Under-recovery suggested that the loading may have been quite appropriate, provided the tissue (tendon, fascia, muscle, bone, sheath, etc) had sufficient time since the last loading cycle to recover.
The ability to absorb more loading was reframed from one of being too hard on the body, to instead being too impatient and not allowing the normal cycle of post-training stress recovery reach completion.
So we started managing the recovery cycle with the same diligence and vigilance as we did the work cycle of training. Not only did we reduce the injury stress, but it turns out the level of performance would often go up as well. Whether this was due to the change of cycles directly or due to the longer period of training possible because it was not being interrupted by injury is difficult to say, and possibly irrelevant.
However this was a short won victory for common sense. Once the coaches realised sports science could improve the quality of the recovery cycle they increased the frequency and intensity of the loading cycles to maximise training adaptations. Active recovery strategies led to increased loading cycles and the injury and burn-out complications reasserted themselves.
I find the same thing happens in a busy life of work, family, recreation and chores. When I raise the efficiency of managing my tasks I then see gaps into which I can add more tasks…
So, how are YOU doing? How is your RESILIENCE?
Resilience: the current buzzword in business training and life management is RESILIENCE. It is not new, just a rebadging of the ability to bounce back, to roll with the punches to pull yourself up by the boot-straps, and other meaningless babble.
But actually it is not so much overload as it is under-recovery in terms of not quite regaining your equilibrium between the challenges that life will inevitably throw your way.
Each of us will handle this in their own way. Maybe not a rational or appropriate way, but the way we have always used (habit) probably learned when our minds were most plastic (childhood and adolescence).

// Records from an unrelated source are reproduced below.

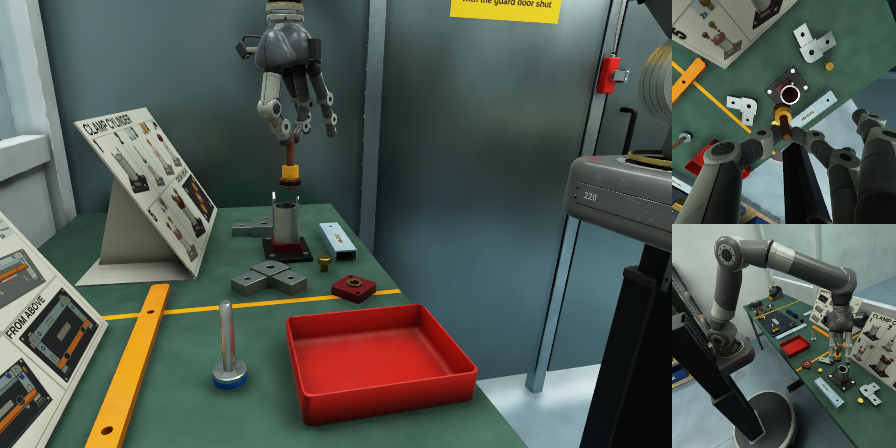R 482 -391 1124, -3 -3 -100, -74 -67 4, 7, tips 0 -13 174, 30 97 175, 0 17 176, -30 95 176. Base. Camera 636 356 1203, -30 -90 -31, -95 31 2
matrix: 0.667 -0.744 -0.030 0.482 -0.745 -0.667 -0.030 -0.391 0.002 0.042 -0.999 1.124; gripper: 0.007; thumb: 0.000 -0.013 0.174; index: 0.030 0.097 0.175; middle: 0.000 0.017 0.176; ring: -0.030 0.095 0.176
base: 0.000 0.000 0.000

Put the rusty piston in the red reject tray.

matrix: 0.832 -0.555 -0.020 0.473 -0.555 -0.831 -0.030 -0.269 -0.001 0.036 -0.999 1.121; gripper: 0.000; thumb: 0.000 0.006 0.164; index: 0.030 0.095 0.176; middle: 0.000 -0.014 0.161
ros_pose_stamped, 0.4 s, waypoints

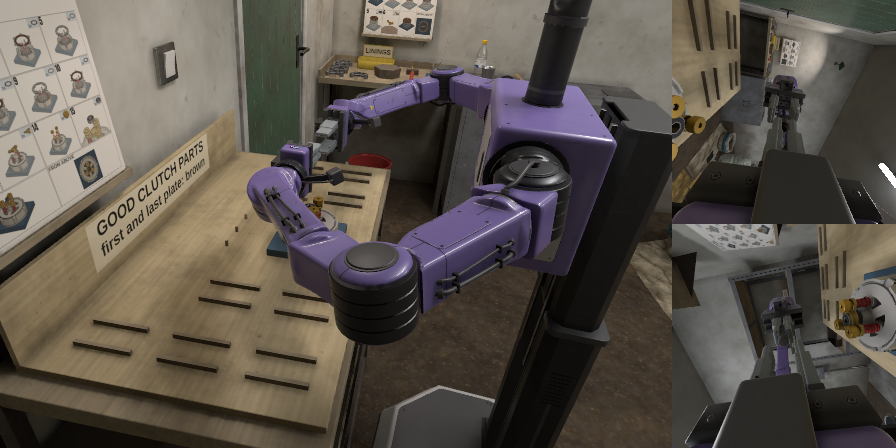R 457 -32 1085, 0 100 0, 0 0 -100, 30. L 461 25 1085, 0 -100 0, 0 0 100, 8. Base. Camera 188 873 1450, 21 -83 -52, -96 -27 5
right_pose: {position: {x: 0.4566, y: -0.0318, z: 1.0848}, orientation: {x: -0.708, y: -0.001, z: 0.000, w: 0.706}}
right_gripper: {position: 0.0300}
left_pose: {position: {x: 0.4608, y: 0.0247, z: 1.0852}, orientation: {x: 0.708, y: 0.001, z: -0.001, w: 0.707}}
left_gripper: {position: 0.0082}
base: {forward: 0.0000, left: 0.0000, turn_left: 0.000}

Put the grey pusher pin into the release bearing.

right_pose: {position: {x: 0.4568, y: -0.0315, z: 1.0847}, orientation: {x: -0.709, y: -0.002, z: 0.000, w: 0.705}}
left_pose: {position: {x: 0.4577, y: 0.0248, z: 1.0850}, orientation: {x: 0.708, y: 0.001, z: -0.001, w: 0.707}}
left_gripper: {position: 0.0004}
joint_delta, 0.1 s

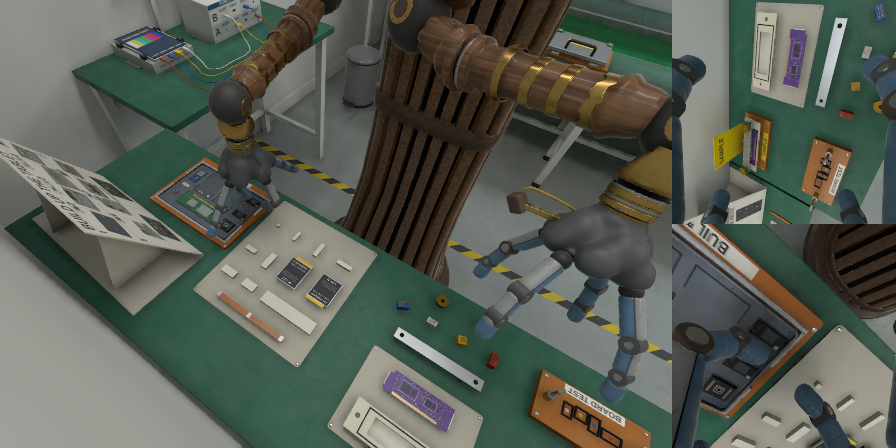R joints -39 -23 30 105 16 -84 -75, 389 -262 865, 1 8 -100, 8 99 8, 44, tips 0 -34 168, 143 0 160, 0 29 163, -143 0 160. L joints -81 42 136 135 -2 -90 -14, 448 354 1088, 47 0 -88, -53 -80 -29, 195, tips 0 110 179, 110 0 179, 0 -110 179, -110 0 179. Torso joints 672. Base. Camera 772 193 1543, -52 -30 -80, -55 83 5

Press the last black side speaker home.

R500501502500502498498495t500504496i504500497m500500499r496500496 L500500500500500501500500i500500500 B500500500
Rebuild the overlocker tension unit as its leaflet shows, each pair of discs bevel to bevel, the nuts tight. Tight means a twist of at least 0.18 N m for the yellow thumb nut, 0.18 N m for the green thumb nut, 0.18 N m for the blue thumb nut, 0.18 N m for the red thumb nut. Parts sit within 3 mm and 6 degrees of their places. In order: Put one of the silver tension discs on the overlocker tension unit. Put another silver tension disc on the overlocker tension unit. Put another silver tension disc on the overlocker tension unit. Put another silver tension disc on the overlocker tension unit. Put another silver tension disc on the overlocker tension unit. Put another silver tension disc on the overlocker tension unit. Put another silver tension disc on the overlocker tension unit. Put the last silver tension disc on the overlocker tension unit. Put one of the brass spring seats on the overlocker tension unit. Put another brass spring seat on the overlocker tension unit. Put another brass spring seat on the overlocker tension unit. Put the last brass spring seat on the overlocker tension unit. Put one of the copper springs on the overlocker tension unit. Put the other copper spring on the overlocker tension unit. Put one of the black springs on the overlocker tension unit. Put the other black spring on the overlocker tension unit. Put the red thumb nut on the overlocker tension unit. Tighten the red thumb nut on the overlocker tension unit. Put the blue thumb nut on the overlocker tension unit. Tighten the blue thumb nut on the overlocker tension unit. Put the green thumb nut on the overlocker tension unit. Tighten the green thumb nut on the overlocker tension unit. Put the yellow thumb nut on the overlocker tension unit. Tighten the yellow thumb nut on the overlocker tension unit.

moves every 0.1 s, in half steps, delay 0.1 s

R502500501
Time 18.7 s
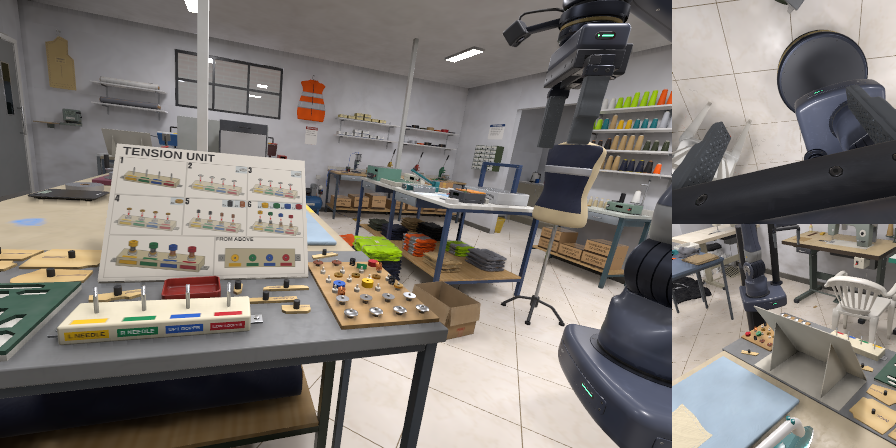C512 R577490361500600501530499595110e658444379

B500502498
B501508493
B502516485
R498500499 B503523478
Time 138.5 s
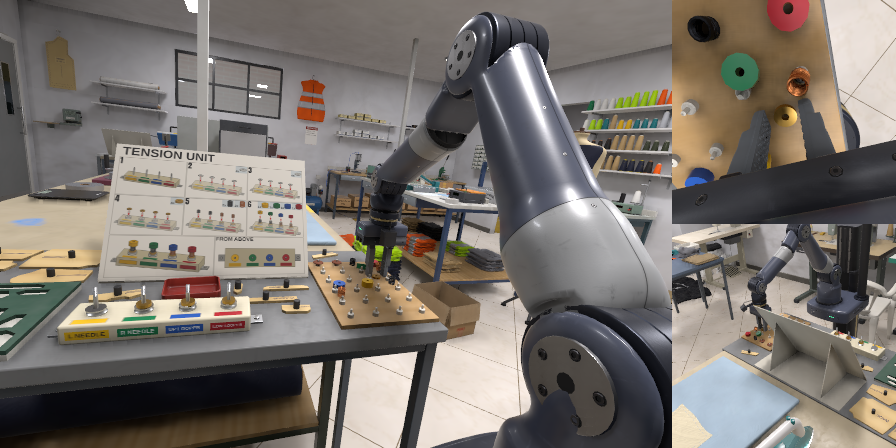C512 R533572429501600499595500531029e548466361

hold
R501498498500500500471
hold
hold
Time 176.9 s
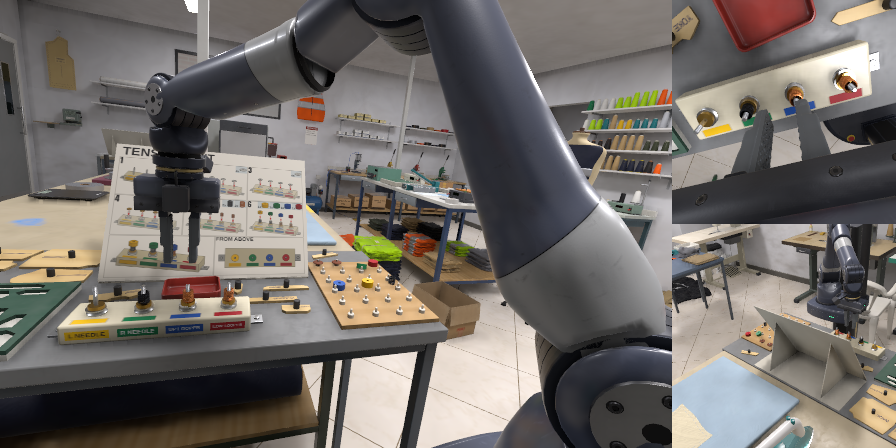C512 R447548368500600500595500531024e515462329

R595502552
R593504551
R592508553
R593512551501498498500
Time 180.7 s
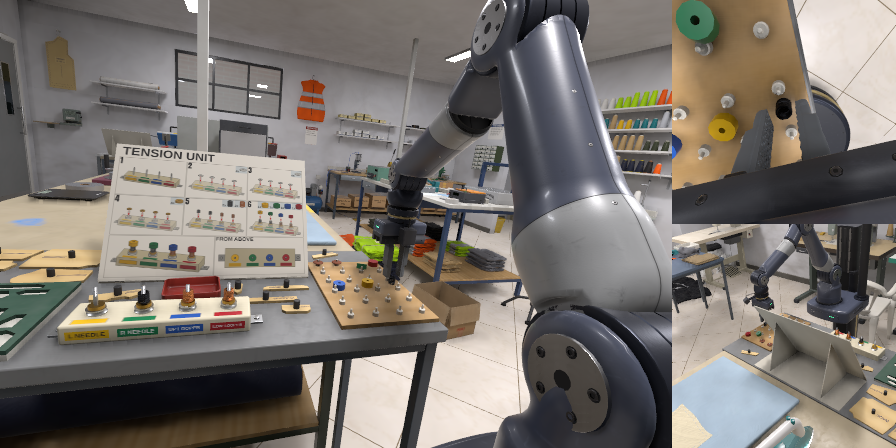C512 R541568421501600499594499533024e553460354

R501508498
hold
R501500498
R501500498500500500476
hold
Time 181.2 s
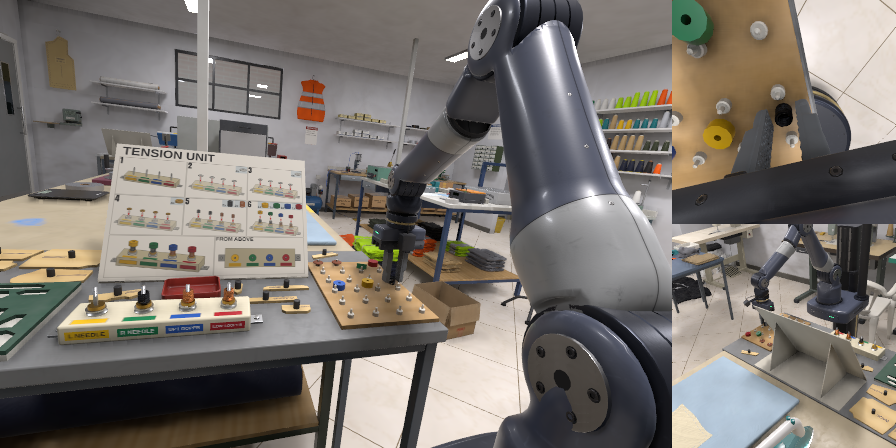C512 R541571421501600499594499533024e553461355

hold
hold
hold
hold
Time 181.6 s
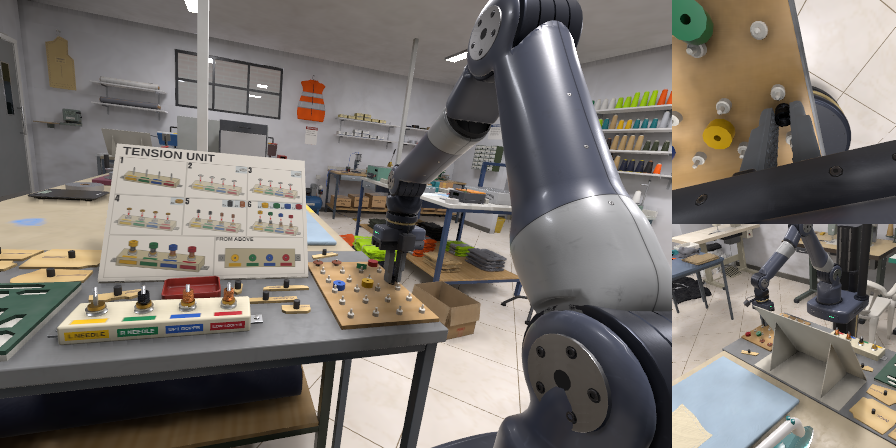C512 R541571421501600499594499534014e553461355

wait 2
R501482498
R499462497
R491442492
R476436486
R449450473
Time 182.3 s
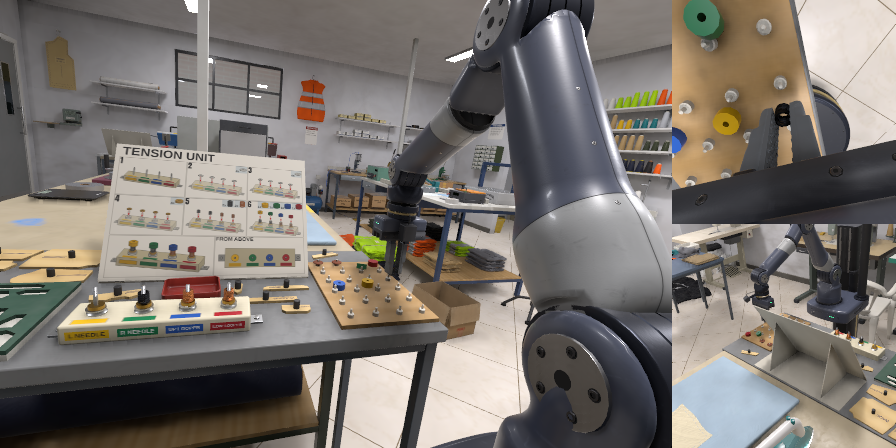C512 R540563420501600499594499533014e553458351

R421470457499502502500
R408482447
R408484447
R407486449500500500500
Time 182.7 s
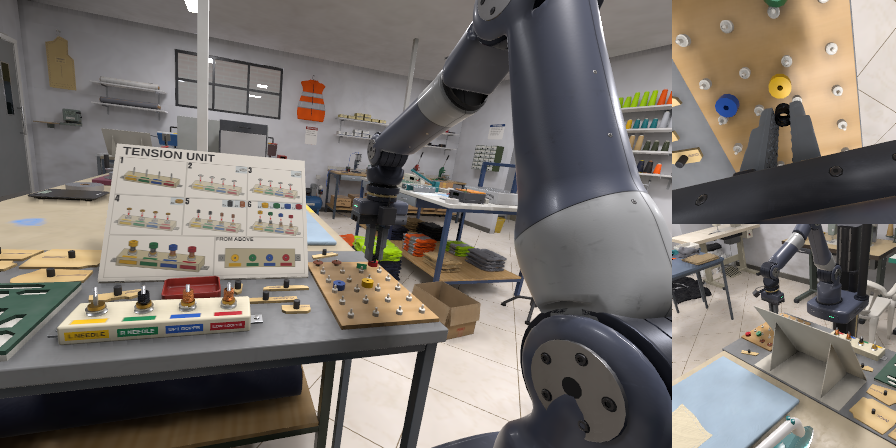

Recognising your resilience is compromised is the first stage of avoiding burnout, depression, anxiety or other such failures of your coping mechanisms. Taking action and seeking assistance is the next step. Action and time to allow your recovery cycle to prepare you to step back into life’s fray.
Looking on from outside, you may not fully appreciate the range or depth of others’ overloading and risk judging them harshly for what you perceive as failings. Really, really try not to do that. It is not helpful for either of you. Ask how you might help (not fix, just help) them share the load. And if you are part of the problem, get out of the way without taking it personally (tough ask).
Finally, keep an eye on each other – your loved ones, your family, your team mates and employees. Your professional colleagues, teachers, students and most importantly yourself. Be mindful of how others are coping and dealing with their loads before you dump some of yours.